Sunday. 02. 19. 2012.

Before I moved to Sweden, I had heard of the “Maryland cookie”. According to Wikipedia, “Maryland Cookies are a brand name of biscuit produced by Burton’s Foods in the UK.” I had my first “Maryland cookie” a few weeks ago. I guess it’s like Kleenex. People know a certain product by the brand name rather than the actual name.

The chocolate chip cookie is apparently the cookie your mother is supposed to have freshly baked when you returns home from school/baseball practice. So they would like non-North Americans to think. I have no memories of this. My mother doesn’t bake. Her oven is extra shelf space for her wok and various pots that don’t fit in the pot shelf.

I didn’t bake cookies until I moved to Sweden.

When you read the little bit about the author of a baking cookbook, there’s always something involving them baking at a young age with their grandmother/mother/strange lady that periodically showed up in their home to bake stuff. My mother did not bake, nor did my grandmother. My grandfather bakes but I never baked with him until this past Christmas.


I used to buy chocolate chip cookies. If you went down the cookie aisle, you’d see that there’s dozens? of varieties of chocolate chip cookies to choose from. I grew up watching Chips Ahoy! television ads. Then came Rainbow Chips Ahoy! My mother never bought them because they were the expensive brand. For a while, I knew chocolate chip cookies only as these round, sawdusty cookies with 1 or 2 sad booger size chocolate chips. Needless to say, I didn’t think they were such a big deal.

Then President’s Choice came out with The Decadent Chocolate Chip Cookie.

It was cheap and it was good. It wasn’t the cheapest but it was a price that my parents could come to terms with spending. It was REALLY good.

So I grew up eating The Decadent.

I eventually tried Chips Ahoy! but they were nothing to write home about.

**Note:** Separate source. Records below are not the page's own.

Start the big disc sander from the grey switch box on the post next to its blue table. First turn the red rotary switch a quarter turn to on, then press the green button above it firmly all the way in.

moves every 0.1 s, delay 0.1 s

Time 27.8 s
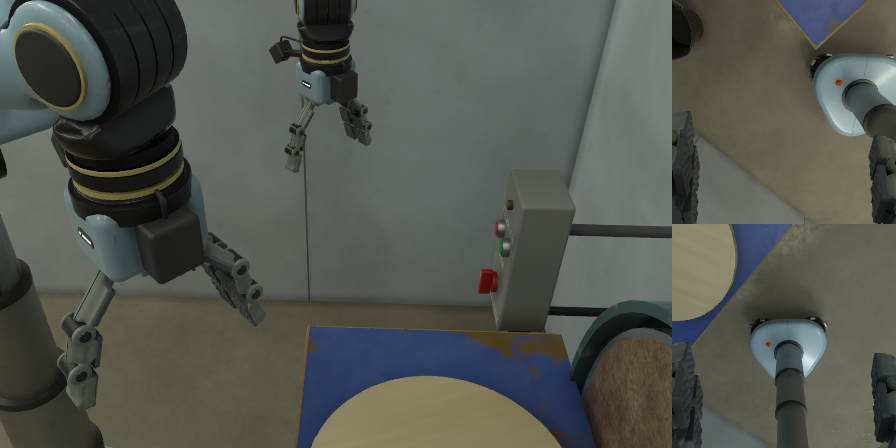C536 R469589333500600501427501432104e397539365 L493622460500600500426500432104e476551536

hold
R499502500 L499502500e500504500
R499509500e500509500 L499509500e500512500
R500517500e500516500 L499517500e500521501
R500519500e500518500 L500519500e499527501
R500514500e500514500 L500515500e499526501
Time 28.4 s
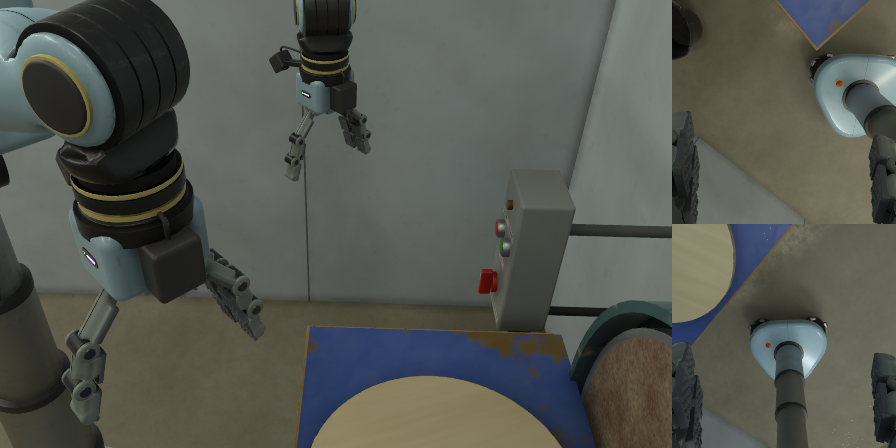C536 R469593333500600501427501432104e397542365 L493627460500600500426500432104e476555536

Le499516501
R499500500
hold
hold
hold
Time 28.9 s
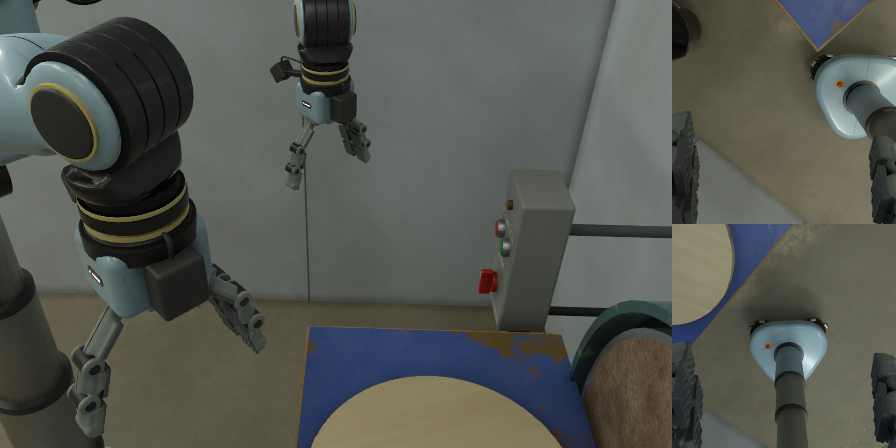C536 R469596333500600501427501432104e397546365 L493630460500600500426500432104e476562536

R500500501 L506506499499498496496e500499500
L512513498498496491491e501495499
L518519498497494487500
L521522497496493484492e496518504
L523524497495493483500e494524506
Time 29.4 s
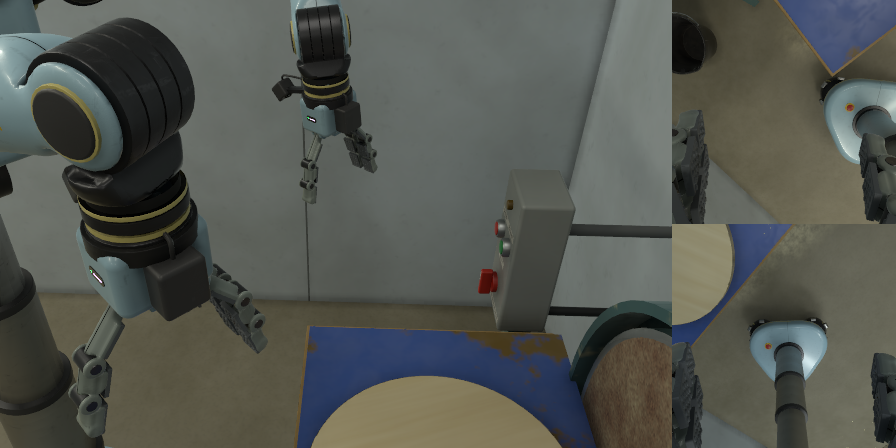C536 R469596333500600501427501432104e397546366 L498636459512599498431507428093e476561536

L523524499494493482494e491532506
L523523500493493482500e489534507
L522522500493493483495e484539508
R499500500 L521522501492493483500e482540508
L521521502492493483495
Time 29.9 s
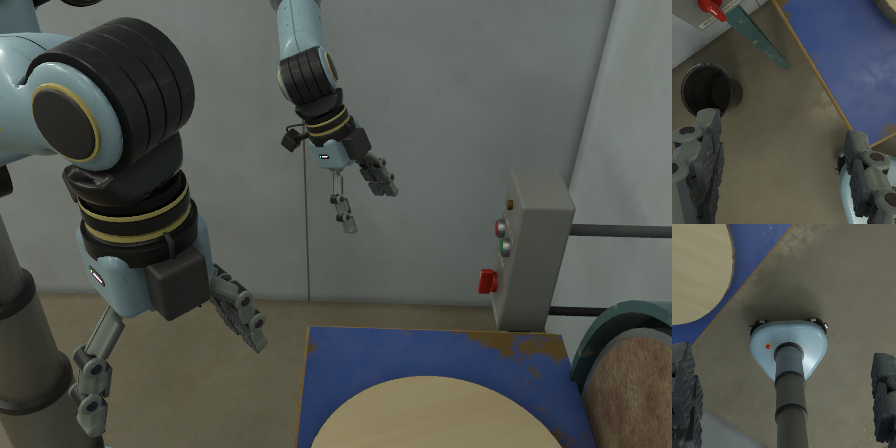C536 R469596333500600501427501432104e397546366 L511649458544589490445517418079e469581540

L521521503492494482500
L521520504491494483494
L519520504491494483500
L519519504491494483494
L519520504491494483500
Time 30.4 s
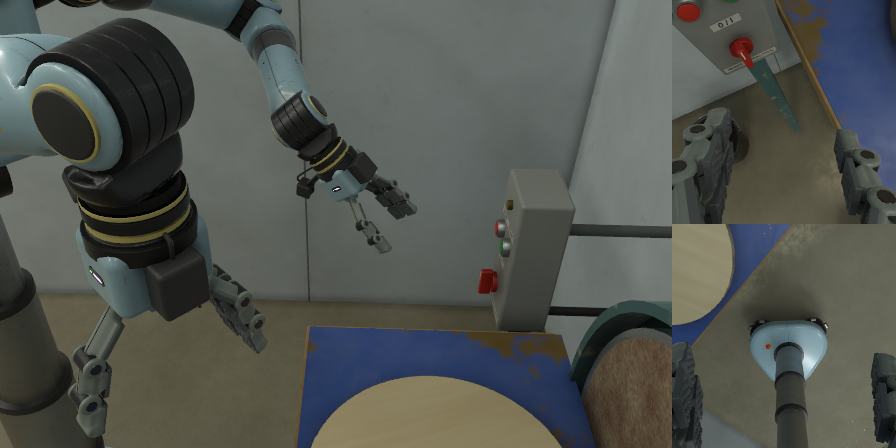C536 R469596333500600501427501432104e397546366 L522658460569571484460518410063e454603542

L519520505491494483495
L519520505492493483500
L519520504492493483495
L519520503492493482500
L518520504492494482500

I still remember baking chocolate CHUNK cookies, the first time I visited Fredrik as his girlfriend. Unlike North America, there were no chocolate chips available here in Sweden. I eventually found it at a supermarket a few years down the road but in some dinky little package that wasn’t enough for a quarter of a cookie recipe. (Baking soda also comes in a dinky little package.) So I bought a baking chocolate bar and hacked it up with a knife. Fredrik brought a box of cookies to rehearsal and returned proudly with an empty box.

The chocolate chip cookie may appear simple but is in fact much more complex than just a simple cookie.

Take the shortbread for example. The shortbread is expected to be buttery, crumbly and just melts in your mouth.

The chocolate chip cookie can be thin and crispy, thick and chewy, thick and cakey, crisp and chewy, soft and chewy, and the list goes on.

I prefer the thin and crispy if it’s not The Decadent.

I used to use a Martha Stewart recipe but the last time I made the cookies, they did not turn out as crisp as I had liked.

Today’s batch of chocolate chip cookies comes from A no egg recipe.

The results were good. The cookie is thin and crisp. The pecans are also a nice addition. The no eggs can also be a good thing ’cause there are days when the egg count is low and I’m too lazy to go out for groceries.